Rosie rolled her eyes. “Should me and you do it?” she asked.

Elizabeth considered this. “You and I,” she said. “Let’s not let him off the hook so easily. Besides, it’s too dark in here to do it now.”

“Then how will he do it when he gets home?”

“That’s not our problem. Our problems are blood sugar and world peace.”

They were both tired and hungry and yet so wanted to continue the sweetness of the day that they set about good-naturedly in the dimness to make themselves a simple meal. They sat down together at the table to leftover soup and bread and cheese and ate by candlelight.

“Mama? Do you mind if I read my new magazine while we eat?”

“By what, flashlight?”

Rosie shrugged and nodded.

And so they ended up together, Rosie with her
Seventeen
, Elizabeth with a book, reading in silence with flashlights. The only sound was the turning of pages, like waves lapping the shore.

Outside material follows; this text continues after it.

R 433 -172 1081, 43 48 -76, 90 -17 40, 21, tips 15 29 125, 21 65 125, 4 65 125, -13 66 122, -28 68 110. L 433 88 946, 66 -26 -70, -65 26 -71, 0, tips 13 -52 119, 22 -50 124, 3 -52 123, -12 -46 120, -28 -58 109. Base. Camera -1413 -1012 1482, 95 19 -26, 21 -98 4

Elizabeth looked up
from time to time to study her strange silky daughter in the candlelight, staring solemnly at page after page of emaciated beauty, with the baby finger of her free hand hooked over her bottom lip just as she had when she had read fairy tales at eight in the window seat, horse stories at ten, Nancy Drew mysteries at eleven, and now advice on weight control and boys.

A
MOMENT
later, there was a horrible sizzle and stink; Rosie, slumping, had gotten a bit of hair singed in the candle flame. There was a sudden pinch in Elizabeth’s solar plexus, a sinking feeling, a rage at James. He must have assumed that she was going to change the bulb herself; he must see her as his mother, his nag of a mother. It was all hopeless. It meant that there was something really wrong with the relationship.

Elizabeth opened a can of mandarin oranges for dessert and knew that the syrup was spilling down the side of the can and onto the counter, as she tried by flashlight to spoon some into two bowls. It would be sticky soon and bring on ants, and all she wanted was to clean everything up and go to bed. She had lost her bearings in the dark. The kitchen was her territory, and it was supposed to be appetizing. But because of James’s dereliction, it was a mess. She found herself lurching here and there, tripping, knocking things over, smoldering with resentment.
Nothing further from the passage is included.